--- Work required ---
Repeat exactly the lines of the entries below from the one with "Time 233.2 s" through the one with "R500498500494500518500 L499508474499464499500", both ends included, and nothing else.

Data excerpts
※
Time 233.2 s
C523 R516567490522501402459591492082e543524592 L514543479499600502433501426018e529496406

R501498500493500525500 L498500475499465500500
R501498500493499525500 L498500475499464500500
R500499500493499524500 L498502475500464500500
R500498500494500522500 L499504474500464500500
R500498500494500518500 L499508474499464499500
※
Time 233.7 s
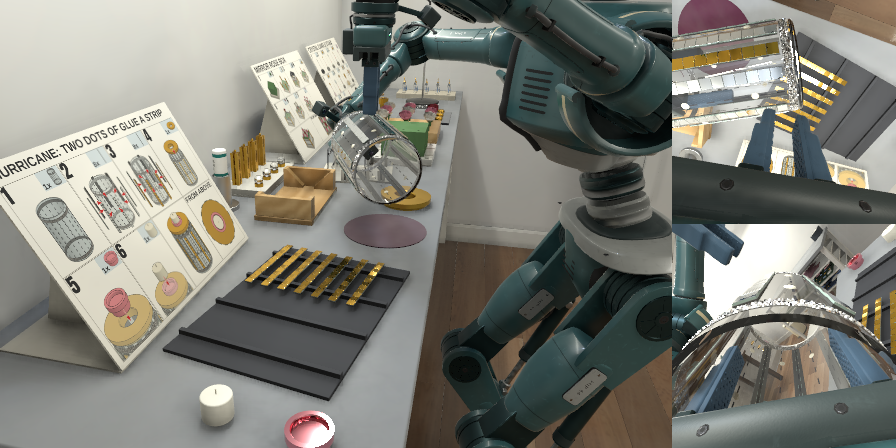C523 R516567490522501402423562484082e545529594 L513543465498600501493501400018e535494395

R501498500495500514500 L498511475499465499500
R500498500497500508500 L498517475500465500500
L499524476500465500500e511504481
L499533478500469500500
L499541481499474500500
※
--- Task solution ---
Time 233.2 s
C523 R516567490522501402459591492082e543524592 L514543479499600502433501426018e529496406

R501498500493500525500 L498500475499465500500
R501498500493499525500 L498500475499464500500
R500499500493499524500 L498502475500464500500
R500498500494500522500 L499504474500464500500
R500498500494500518500 L499508474499464499500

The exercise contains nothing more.